4.    Peacock vs rodents: Almost all of my friends and acquaintances have celebrated the sighting of peacocks, sparrows, deer, dolphins and enchanting flowers as the people have vacated space to nature. One month of lockdown and slower activity has made it sure that the damage to the nature is far from the point of no return and we can still undo the damage already done to the nature.
At the same time, my office boy who lives in the office is telling me that the population of rodents and insects in office has increased manifold. These have damaged the electric wiring, electronic equipments like computers, printers and air conditioner; office files etc. One of my friends who owns a clothes shop has also narrated similar stories to me. After the lock down ends, I would need to spend at least one month on repair and disinfection of my office, at significant cost.

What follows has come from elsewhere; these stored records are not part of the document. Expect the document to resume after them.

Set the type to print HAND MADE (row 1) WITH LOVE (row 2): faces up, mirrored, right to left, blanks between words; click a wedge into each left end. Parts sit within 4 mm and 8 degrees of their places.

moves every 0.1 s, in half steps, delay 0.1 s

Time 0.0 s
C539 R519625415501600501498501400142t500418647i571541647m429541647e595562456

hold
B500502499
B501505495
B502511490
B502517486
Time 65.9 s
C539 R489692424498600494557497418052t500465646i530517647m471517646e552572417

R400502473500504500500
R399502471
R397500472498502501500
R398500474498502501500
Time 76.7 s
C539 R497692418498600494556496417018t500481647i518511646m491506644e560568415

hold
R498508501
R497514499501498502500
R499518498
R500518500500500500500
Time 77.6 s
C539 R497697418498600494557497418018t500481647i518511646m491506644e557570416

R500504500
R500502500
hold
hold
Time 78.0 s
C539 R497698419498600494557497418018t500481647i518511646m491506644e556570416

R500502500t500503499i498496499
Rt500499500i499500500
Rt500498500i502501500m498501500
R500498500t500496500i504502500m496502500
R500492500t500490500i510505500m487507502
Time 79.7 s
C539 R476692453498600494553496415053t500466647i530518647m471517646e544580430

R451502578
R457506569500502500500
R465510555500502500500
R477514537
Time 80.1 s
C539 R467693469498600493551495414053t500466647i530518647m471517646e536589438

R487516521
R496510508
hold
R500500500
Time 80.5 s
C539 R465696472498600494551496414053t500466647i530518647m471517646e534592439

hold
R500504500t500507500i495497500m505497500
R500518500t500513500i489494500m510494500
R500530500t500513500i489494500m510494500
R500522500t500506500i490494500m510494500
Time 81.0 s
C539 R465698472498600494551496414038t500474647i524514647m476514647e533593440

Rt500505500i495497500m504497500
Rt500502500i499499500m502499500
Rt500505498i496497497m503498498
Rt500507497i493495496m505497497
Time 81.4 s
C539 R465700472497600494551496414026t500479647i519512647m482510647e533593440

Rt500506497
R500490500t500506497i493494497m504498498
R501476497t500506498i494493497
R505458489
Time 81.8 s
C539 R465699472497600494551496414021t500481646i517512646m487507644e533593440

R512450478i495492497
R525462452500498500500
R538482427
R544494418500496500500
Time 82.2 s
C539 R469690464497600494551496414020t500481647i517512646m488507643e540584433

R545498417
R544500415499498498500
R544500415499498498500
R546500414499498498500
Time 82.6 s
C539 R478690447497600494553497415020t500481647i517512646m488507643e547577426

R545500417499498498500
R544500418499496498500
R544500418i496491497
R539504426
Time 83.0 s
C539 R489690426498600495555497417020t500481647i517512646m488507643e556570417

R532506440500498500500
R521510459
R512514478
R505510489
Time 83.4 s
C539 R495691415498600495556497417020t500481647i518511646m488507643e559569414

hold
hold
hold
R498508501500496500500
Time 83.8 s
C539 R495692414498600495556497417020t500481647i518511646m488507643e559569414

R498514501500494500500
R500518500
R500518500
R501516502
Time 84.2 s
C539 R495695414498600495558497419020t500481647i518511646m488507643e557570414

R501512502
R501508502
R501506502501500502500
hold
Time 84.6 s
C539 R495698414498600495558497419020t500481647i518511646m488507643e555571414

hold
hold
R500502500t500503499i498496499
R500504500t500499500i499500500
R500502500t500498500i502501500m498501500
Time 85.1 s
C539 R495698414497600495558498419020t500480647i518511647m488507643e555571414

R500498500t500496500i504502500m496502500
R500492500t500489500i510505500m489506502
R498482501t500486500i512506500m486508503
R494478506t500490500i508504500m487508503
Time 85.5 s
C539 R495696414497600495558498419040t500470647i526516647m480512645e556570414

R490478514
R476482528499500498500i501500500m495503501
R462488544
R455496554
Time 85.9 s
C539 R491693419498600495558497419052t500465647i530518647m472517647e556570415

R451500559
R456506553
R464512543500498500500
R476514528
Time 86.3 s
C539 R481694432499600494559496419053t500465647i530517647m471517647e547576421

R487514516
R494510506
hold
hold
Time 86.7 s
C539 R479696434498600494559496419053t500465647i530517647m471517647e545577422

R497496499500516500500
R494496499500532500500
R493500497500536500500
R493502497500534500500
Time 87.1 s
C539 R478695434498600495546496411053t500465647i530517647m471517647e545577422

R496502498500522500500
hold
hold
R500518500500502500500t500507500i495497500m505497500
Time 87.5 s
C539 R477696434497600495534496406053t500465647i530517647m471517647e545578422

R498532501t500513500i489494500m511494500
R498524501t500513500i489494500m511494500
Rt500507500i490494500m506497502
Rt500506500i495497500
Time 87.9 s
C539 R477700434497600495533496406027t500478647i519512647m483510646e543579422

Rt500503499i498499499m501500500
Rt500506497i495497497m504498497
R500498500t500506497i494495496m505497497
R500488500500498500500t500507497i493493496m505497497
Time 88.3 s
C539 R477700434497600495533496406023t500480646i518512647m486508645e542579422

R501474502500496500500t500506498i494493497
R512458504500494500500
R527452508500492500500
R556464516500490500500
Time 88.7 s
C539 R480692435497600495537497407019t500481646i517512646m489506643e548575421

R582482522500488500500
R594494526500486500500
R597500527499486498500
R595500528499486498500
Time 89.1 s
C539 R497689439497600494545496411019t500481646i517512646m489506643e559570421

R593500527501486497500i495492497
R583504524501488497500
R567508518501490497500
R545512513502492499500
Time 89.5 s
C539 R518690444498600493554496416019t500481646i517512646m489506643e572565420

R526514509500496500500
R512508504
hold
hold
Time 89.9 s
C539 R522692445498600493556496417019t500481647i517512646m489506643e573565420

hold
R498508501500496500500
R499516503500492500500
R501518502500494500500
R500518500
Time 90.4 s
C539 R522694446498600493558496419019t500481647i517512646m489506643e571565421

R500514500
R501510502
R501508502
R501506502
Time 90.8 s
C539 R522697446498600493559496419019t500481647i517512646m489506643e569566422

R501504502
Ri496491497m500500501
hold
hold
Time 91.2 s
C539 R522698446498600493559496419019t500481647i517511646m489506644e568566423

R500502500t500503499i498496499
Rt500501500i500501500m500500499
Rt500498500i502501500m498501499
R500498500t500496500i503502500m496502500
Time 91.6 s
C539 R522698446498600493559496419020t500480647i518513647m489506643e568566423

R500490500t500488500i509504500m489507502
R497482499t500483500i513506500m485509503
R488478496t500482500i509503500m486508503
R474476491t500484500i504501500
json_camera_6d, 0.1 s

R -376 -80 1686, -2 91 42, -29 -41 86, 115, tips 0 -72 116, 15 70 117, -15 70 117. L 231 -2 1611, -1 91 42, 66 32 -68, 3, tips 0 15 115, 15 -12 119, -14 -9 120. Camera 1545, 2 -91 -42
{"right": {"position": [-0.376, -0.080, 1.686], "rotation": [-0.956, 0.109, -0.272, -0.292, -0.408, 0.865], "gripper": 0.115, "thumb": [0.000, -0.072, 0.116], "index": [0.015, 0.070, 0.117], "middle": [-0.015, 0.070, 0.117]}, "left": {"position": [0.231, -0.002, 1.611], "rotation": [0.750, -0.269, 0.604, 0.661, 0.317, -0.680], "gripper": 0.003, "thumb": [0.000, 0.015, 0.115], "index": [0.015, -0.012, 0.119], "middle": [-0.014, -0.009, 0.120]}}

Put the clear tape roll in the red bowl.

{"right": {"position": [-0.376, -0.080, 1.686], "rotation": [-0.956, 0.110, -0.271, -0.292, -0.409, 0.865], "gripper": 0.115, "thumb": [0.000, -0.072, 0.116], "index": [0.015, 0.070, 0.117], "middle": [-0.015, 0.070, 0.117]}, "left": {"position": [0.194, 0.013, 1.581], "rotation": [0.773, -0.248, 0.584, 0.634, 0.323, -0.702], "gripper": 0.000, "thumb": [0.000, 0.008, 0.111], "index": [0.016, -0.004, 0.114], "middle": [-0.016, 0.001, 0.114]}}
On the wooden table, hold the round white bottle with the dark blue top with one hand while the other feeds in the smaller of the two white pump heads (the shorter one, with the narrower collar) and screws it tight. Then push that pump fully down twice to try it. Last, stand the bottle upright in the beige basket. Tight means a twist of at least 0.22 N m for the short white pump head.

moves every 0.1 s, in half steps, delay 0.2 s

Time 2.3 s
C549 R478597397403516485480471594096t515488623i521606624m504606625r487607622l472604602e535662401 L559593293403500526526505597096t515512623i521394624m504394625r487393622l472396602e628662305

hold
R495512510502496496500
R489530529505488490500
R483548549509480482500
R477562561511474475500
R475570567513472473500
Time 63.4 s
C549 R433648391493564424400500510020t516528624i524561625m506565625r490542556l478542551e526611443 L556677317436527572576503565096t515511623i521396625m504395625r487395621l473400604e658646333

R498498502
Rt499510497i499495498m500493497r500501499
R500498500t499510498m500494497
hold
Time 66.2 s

5.    Socialism vs liberalism: The lock down has threatened to relegate millions of people back to the BPL status. There is real threat that the poverty alleviation efforts made in past 3 decades may be largely undone by this. The wealth and income inequality shall definitely to new highs.
It will therefore be a great challenge for the government to create balance between the urgent need to support the poor & underprivileged and help the large corporate in availing the once in a century opportunity and make India a manufacturing hub for the world looking for alternative destinations away from China.
The political instinct would be to raise effective taxation (COVID cess etc.) and increase cash subsidy for the poor. However, the opportunity will demand liberal and competitive tax and regulatory regime for the large businesses.
The government would need to choose from pragmatic liberalism or crony socialism.
5.    Health consciousness vs disease management: The social media posts on my timeline indicate that most people have taken up to a healthier lifestyle. They are exercising, doing household chores themselves, eating healthy food and observing highest standards of personal and social hygiene.
However, in personal conversations I have discovered that a month of work from home has resulted in higher number of cases of elevated levels of blood sugar, hypertension, depression, arthritis, etc.
What will drive the future consumption behavior - health consciousness or disease management is something that only time can tell.
6.    Humanity or hatred: My social media time lines are also full of the stories about acts of humanity. Many people have donated money; many are providing food and clothes to the poor; many are teaching students who are unable to attend Zoom classes; health workers and policemen walking that extra mile to save people lives etc.
However, at the same time the venom being spewed in media and personal conversations against other communities and religions is unprecedented. I have not witnessed this kind of communal hatred and enmity even during worst of the many communal riots in the country or during the war with neighboring countries.
What will be the driver of social engine in post lockdown world - the humanity or hatred will also be told by the time. If the humanity wins the driving assignment, we should be galloping forward in our development endeavor. However, if hatred displaces the humanity, we may return to base 1947.